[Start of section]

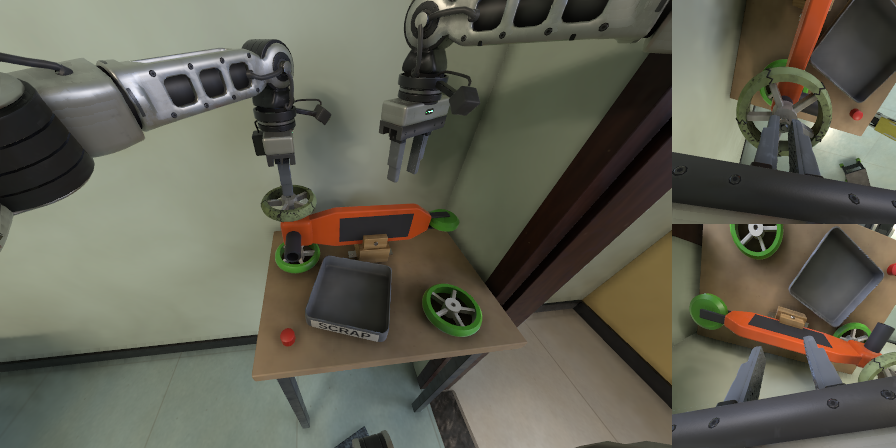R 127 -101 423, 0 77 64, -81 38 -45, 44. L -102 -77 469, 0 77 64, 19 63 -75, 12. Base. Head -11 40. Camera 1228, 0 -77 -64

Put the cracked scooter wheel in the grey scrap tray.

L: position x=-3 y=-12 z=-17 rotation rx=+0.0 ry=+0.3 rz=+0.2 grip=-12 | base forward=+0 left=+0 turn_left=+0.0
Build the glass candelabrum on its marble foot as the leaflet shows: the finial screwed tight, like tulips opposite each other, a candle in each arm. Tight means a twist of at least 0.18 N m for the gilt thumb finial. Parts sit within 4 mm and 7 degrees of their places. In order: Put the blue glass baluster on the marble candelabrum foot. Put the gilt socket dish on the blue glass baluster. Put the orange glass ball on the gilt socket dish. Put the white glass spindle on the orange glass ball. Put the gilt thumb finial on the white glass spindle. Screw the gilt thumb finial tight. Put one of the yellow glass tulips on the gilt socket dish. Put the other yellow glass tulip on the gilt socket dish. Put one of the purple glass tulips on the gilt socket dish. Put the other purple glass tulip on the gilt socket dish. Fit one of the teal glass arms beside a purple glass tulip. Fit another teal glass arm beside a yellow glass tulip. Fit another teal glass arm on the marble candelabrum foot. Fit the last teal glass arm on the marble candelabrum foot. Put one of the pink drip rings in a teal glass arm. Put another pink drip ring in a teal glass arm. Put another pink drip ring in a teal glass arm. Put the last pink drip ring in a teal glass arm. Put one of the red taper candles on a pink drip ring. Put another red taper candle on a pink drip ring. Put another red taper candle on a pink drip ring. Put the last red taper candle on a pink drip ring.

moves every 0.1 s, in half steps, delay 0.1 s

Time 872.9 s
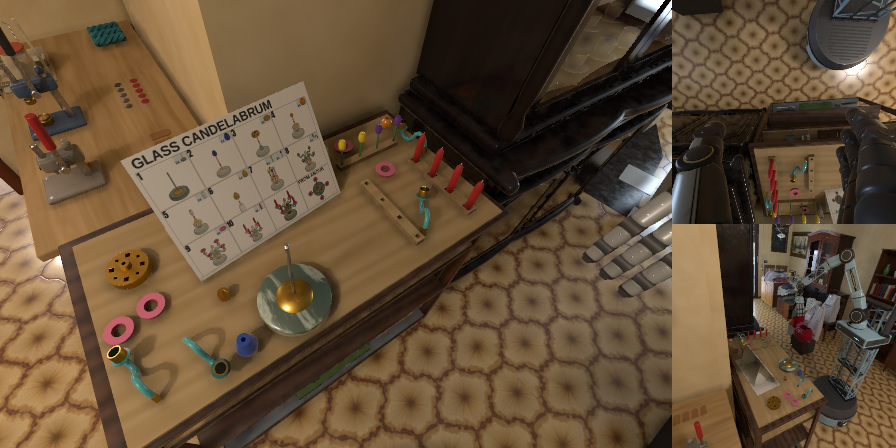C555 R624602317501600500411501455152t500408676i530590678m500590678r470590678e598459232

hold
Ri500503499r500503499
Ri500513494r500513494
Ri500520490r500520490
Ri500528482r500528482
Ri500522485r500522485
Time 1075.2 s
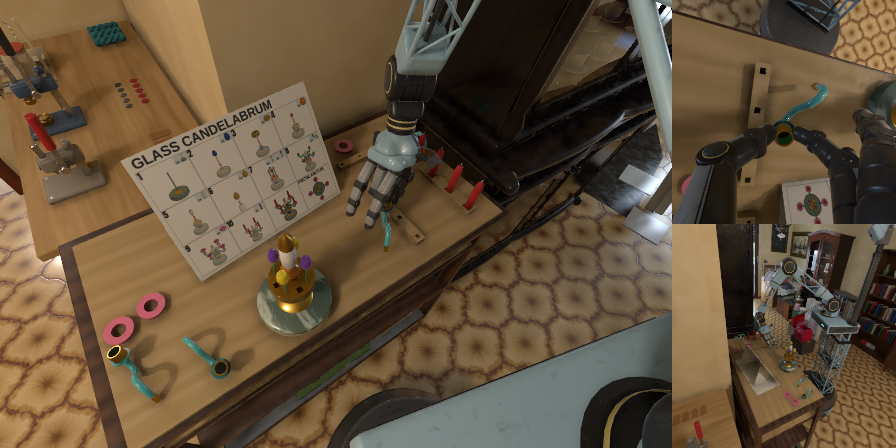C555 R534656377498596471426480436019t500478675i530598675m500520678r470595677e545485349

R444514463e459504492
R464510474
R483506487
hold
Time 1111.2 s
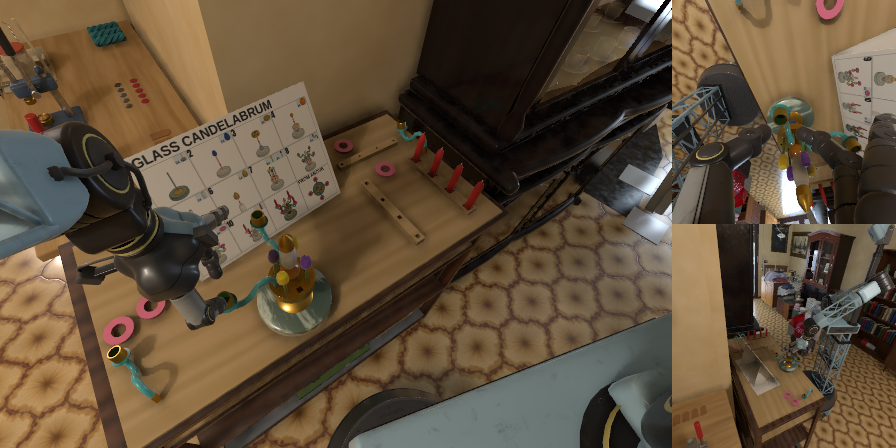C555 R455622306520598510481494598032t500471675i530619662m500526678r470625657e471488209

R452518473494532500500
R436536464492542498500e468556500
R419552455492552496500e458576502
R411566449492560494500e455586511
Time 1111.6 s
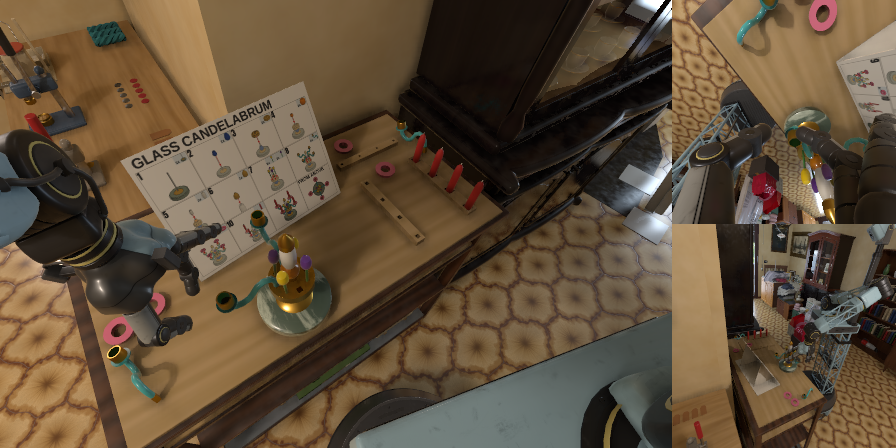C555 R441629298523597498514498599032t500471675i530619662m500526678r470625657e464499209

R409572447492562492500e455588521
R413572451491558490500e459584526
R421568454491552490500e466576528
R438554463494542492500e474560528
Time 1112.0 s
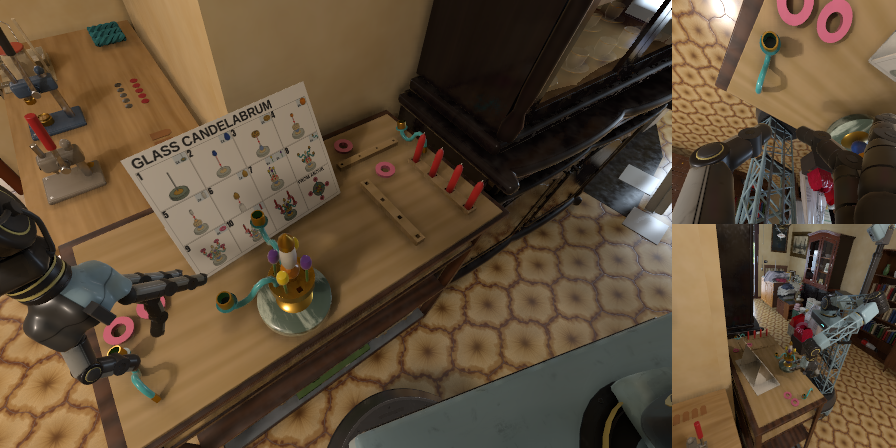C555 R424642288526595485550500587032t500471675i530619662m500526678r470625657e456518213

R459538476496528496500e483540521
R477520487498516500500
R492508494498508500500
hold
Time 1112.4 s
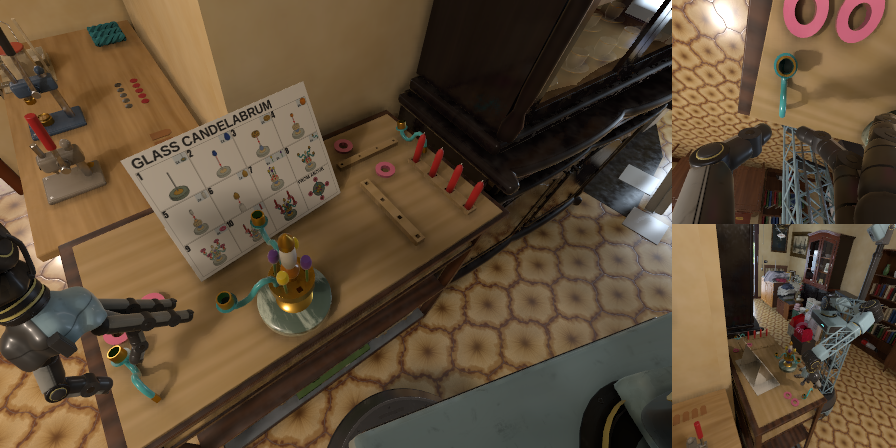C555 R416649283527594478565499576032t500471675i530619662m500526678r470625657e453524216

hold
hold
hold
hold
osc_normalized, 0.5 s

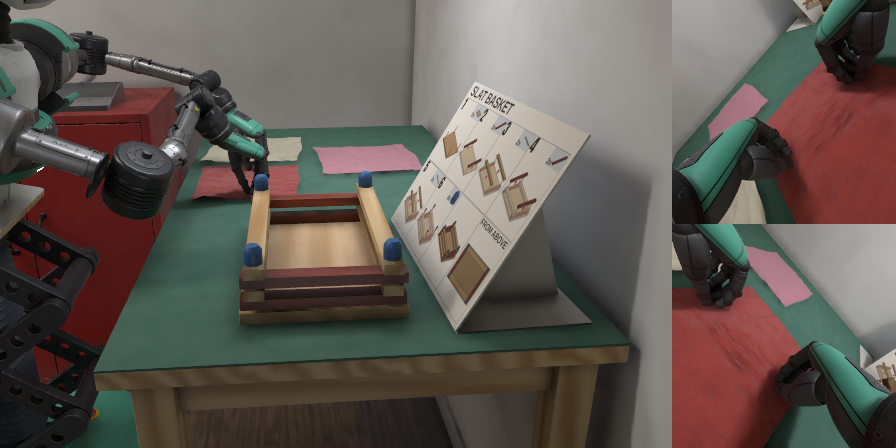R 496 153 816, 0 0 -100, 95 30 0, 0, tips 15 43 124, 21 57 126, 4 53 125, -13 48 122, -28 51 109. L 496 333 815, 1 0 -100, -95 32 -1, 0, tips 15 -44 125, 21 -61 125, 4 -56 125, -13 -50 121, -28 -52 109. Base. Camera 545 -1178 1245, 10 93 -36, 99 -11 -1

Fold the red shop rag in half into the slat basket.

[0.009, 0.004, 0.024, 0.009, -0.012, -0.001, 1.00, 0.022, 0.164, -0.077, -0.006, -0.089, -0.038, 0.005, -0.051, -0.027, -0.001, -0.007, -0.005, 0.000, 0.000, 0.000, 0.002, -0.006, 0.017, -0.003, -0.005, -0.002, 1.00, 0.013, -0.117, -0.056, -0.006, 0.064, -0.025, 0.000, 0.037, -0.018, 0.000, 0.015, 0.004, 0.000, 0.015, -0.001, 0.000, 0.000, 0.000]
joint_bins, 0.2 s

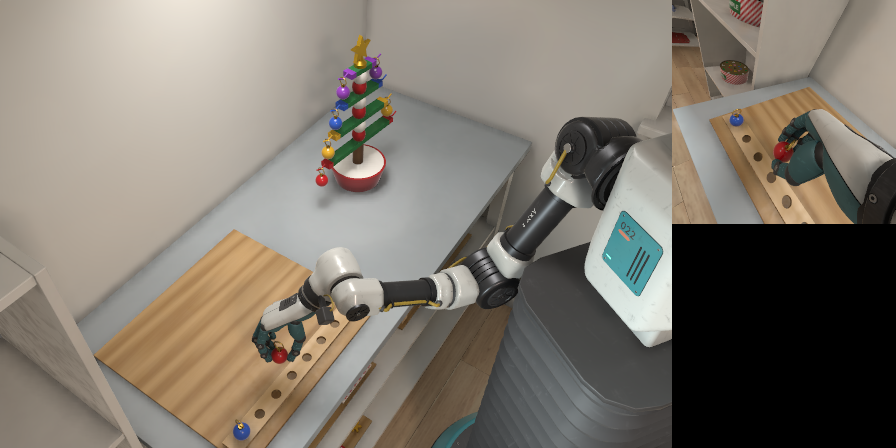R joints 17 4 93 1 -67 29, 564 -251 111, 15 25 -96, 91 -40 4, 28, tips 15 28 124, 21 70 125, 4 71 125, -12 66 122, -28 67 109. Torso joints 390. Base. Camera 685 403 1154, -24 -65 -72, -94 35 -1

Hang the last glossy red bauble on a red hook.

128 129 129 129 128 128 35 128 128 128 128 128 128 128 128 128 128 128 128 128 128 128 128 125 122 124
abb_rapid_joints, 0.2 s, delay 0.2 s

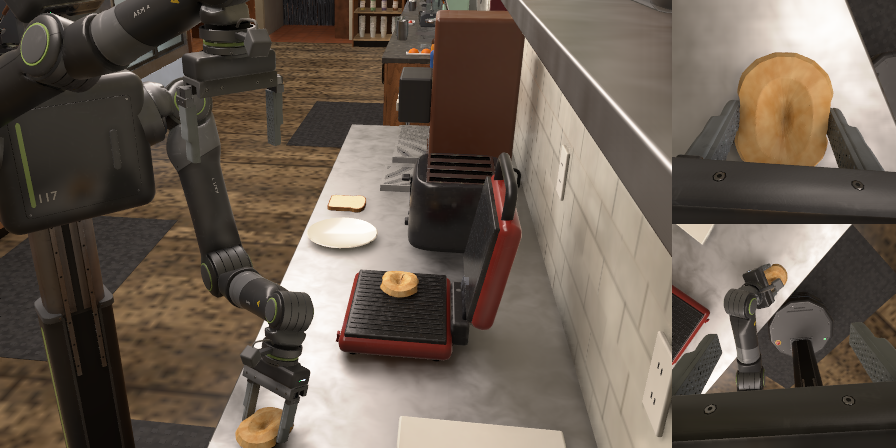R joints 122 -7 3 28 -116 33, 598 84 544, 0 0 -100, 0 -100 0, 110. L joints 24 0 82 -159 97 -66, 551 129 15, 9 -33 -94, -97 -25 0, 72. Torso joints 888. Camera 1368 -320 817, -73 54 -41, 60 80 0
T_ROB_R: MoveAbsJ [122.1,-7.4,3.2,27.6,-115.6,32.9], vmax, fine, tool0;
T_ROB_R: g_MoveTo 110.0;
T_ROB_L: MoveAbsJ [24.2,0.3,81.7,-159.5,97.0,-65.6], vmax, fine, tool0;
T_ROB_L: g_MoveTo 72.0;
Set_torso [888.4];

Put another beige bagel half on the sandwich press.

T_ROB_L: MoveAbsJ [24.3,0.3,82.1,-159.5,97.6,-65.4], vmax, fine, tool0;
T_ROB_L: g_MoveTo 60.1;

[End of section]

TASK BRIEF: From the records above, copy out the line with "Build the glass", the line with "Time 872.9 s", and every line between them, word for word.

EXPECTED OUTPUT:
Build the glass candelabrum on its marble foot as the leaflet shows: the finial screwed tight, like tulips opposite each other, a candle in each arm. Tight means a twist of at least 0.18 N m for the gilt thumb finial. Parts sit within 4 mm and 7 degrees of their places. In order: Put the blue glass baluster on the marble candelabrum foot. Put the gilt socket dish on the blue glass baluster. Put the orange glass ball on the gilt socket dish. Put the white glass spindle on the orange glass ball. Put the gilt thumb finial on the white glass spindle. Screw the gilt thumb finial tight. Put one of the yellow glass tulips on the gilt socket dish. Put the other yellow glass tulip on the gilt socket dish. Put one of the purple glass tulips on the gilt socket dish. Put the other purple glass tulip on the gilt socket dish. Fit one of the teal glass arms beside a purple glass tulip. Fit another teal glass arm beside a yellow glass tulip. Fit another teal glass arm on the marble candelabrum foot. Fit the last teal glass arm on the marble candelabrum foot. Put one of the pink drip rings in a teal glass arm. Put another pink drip ring in a teal glass arm. Put another pink drip ring in a teal glass arm. Put the last pink drip ring in a teal glass arm. Put one of the red taper candles on a pink drip ring. Put another red taper candle on a pink drip ring. Put another red taper candle on a pink drip ring. Put the last red taper candle on a pink drip ring.

moves every 0.1 s, in half steps, delay 0.1 s

Time 872.9 s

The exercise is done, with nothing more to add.